I haven’t benchmarked this exact scenario, but my understanding is that concurrent writes to the same key, no matter if the key/value pair is identical to an existing one (i.e. an effective no-op), or different (i.e. an overwrite), or a new key (i.e. an insert), will always issue conflicts against other, outstanding concurrent transactions (read AND write), for the same keyspace. If you are attempting to keep this data so you can e.g. iterate or list the set of all categories, then this also means any range-scans on the Categories_Dir
will be invalidated and restarted every write (possibly leading to livelock, essentially). Therefore: yes, if you write this empty category value on each insert of an item, you will cause significant contention among concurrent readers/writers on that key, and probably cause significant amounts transactional restarts.
You are better off first attempting to issue a read for that key to see if the category exists, and then writing it, if and only if it does not exist, when you insert some item. This always incurs an extra read penalty in the category keyspace (and a possible write), but reads will not conflict with other reads, and as a result are significantly easier to scale than writes with almost any system – FoundationDB included. Because it is unlikely categories are unique-per-item, and that many items share the same category, it means most of the workload will then be much more read-oriented.
Note that once you have this in place, another issue can occur: hot keys. For example, if the distribution of categories among all items is something like a Zipfian distribution, then the most-popular category among all items will likely be the most popular by a large margin, and therefore this single category key will have many, many read requests directed to it. Because FDB automatically shards keys for you among the servers that hold data, this single key will always be served by a single server that is responsible for it – meaning this single server will have an abundance of requests sent to it, relative to all others. This can result in significant contention and waste/asymmetry of compute resources.

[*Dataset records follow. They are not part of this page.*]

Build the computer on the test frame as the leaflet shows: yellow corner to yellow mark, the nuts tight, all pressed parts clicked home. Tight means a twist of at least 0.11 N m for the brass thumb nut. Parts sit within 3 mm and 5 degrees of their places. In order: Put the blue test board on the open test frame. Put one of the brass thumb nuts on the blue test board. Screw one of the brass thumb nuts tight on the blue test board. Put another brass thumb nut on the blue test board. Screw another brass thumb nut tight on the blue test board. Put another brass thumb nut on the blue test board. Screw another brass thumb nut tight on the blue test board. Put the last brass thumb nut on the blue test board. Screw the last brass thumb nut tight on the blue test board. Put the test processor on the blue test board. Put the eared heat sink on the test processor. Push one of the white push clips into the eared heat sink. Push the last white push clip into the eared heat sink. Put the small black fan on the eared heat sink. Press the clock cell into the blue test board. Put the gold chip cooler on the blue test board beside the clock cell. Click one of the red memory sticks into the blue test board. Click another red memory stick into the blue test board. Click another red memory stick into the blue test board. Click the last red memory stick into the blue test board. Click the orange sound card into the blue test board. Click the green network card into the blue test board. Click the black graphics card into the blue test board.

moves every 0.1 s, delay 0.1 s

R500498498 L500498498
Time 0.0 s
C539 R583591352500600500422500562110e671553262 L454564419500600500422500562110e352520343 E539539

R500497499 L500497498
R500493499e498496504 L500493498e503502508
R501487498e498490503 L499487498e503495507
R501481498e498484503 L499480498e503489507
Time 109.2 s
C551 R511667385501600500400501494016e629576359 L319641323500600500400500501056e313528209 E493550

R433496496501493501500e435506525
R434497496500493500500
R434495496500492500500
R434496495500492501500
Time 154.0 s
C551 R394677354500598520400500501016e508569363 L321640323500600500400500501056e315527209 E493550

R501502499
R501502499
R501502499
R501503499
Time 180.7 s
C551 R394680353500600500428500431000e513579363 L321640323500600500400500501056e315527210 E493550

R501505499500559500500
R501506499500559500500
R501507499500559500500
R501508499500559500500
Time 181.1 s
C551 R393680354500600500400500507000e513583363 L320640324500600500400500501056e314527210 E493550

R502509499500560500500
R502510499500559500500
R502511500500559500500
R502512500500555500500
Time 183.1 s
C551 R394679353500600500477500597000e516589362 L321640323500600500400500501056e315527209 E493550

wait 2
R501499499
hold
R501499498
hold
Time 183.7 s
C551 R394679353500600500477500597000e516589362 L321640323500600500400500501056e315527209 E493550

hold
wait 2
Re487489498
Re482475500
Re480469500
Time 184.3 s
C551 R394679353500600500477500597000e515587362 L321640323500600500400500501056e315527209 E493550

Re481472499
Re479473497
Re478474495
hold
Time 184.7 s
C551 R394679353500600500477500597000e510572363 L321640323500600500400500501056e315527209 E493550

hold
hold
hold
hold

There are some schemes you can take in order to keep this workload read-mostly while not causing so much contention on a single key space, but it depends a bit more on the data model. Of course, the thing is you already had this problem in your original design! A hot write-key is simply a much worse problem than a hot read-key, is all. And you may not hit the point (scale, data size) where these hot read-keys cause significant problems, so you can probably leave that until you start looking at performance numbers.